What this error means

Fireworks AI rejects tool schemas with "default": null — drop_params doesn't sanitize nested schemas is a LiteLLM failure pattern reported for developers trying to fix litellm fireworks ai tool call failures when json schema contains default null in nested properties. Based on the imported evidence, treat this as a tool-specific troubleshooting page rather than a generic API error.

Why this happens

When using Claude Code with Kimi K2P6 via Fireworks AI, tool calls fail because Fireworks rejects JSON Schema properties containing 'default: null' and 'title' fields inside tool parameter definitions. drop_params: true is set but has no effect on nested fields. Issue is very recent (opened 2026-05-13).

Common causes

  • LiteLLM proxy users routing to Fireworks AI encounter tool call failures when JSON Schema properties contain 'default: null' and 'title' fields. The drop_params setting only strips top-level unsupported parameters but fails to sanitize nested fields within tool JSON Schema, breaking AI coding tool integrations that use Claude Code.
  • When using Claude Code with Kimi K2P6 via Fireworks AI, tool calls fail because Fireworks rejects JSON Schema properties containing 'default: null' and 'title' fields inside tool parameter definitions. drop_params: true is set but has no effect on nested fields. Issue is very recent (opened 2026-05-13).

Quick fixes

  1. Confirm the exact error signature matches Fireworks AI rejects tool schemas with "default": null — drop_params doesn't sanitize nested schemas.
  2. Check the LiteLLM account, local tool state, and provider configuration involved in the failing workflow.
  3. Compare the failing environment with a known working setup, then change one configuration value at a time.

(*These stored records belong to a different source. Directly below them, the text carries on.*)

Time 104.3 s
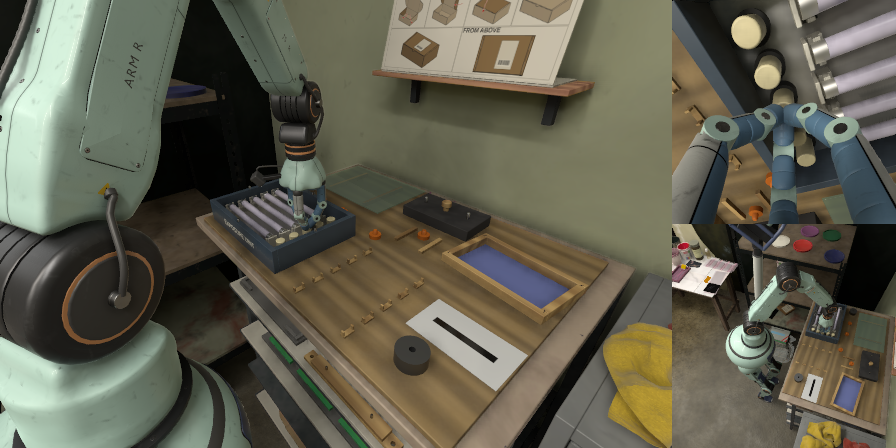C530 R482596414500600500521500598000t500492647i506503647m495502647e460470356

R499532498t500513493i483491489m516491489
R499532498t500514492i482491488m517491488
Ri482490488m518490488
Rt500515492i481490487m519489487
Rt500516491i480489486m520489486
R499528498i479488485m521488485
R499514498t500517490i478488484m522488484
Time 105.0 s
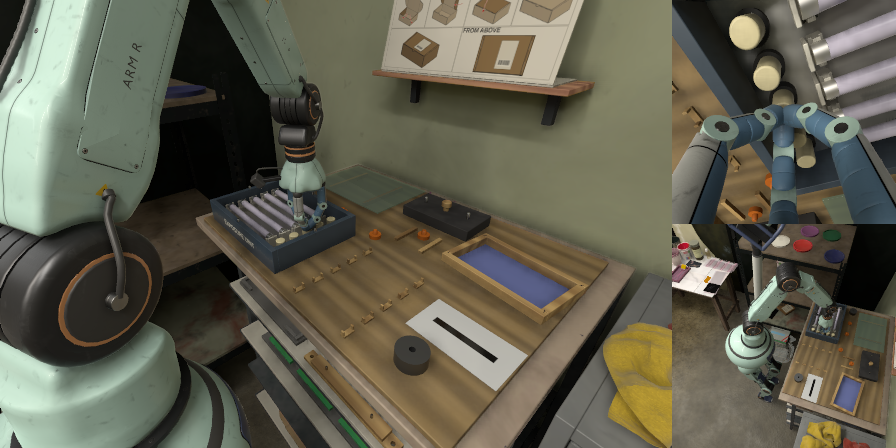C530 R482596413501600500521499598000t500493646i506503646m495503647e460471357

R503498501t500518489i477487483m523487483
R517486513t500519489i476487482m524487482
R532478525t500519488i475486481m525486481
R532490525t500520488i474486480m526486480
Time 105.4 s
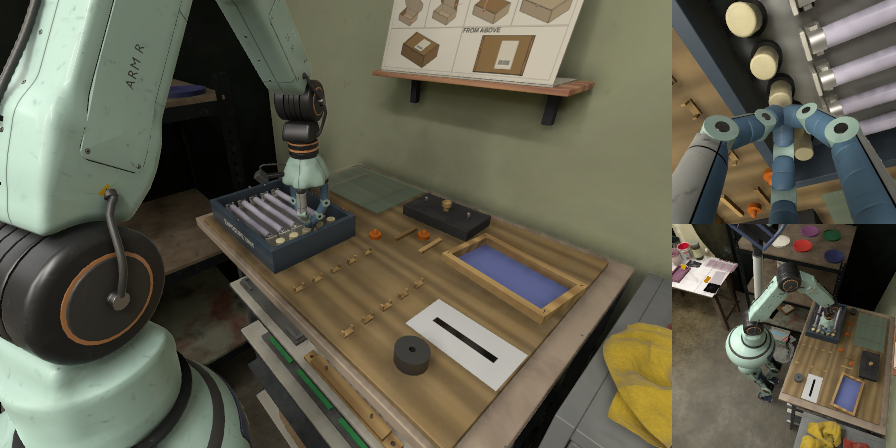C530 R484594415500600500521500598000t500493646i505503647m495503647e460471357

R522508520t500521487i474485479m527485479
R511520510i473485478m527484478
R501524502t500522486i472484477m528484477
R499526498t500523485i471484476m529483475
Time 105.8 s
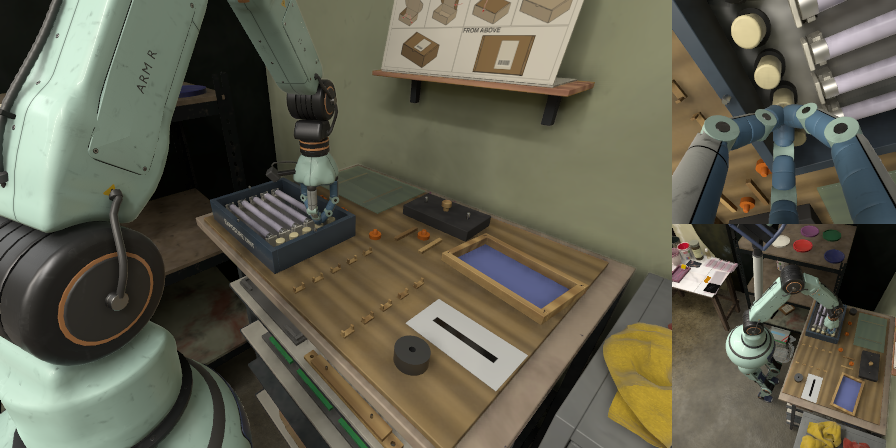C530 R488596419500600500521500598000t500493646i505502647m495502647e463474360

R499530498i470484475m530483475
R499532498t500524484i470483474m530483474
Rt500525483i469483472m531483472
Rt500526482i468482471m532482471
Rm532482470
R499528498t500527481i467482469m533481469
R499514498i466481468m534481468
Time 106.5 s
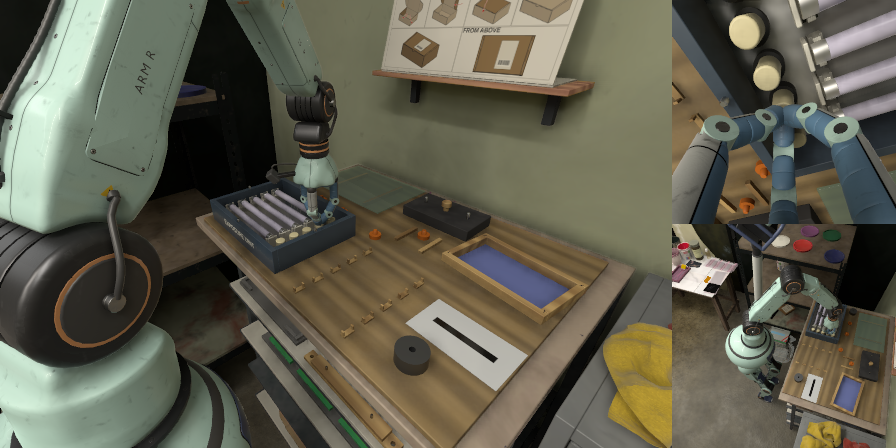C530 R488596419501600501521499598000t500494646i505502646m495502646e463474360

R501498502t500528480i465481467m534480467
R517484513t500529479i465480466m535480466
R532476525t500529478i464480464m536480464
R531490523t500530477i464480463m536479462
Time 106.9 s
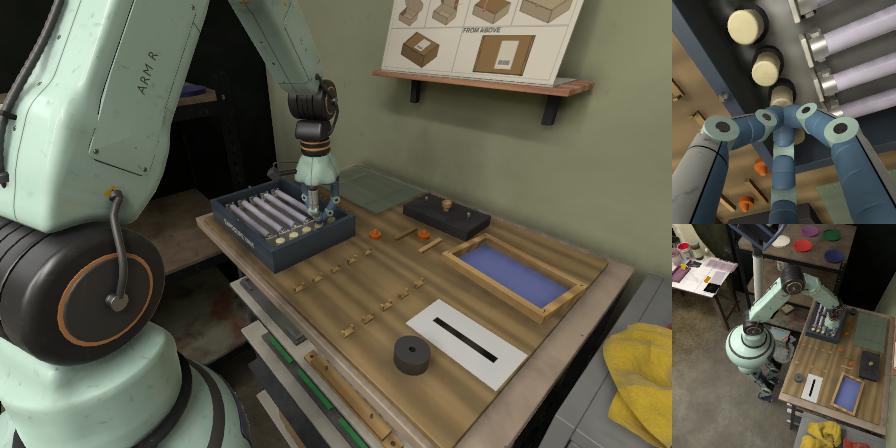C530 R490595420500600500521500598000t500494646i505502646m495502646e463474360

Platform/tool-specific checks

  • Verify the command, editor, extension, or API client that produced the error.
  • Compare local settings with CI, deployment, or editor-level settings when the error appears in only one environment.
  • Avoid deleting credentials, local model data, or project settings until the failing scope is clear.

Step-by-step troubleshooting

  1. Capture the exact error message and the command, editor action, or request that triggered it.
  2. Check whether the failure is account/auth, quota/rate, model/provider, local runtime, or deployment configuration.
  3. Review the source evidence below and compare it with your environment.
  4. Apply one change at a time and rerun the smallest failing action.
  5. Keep the working fix documented for the team or deployment environment.

How to prevent it

  • Keep provider/tool configuration documented.
  • Record non-secret diagnostics such as tool version, provider name, model name, and command path.
  • Add a lightweight check before CI or production workflows depend on the tool.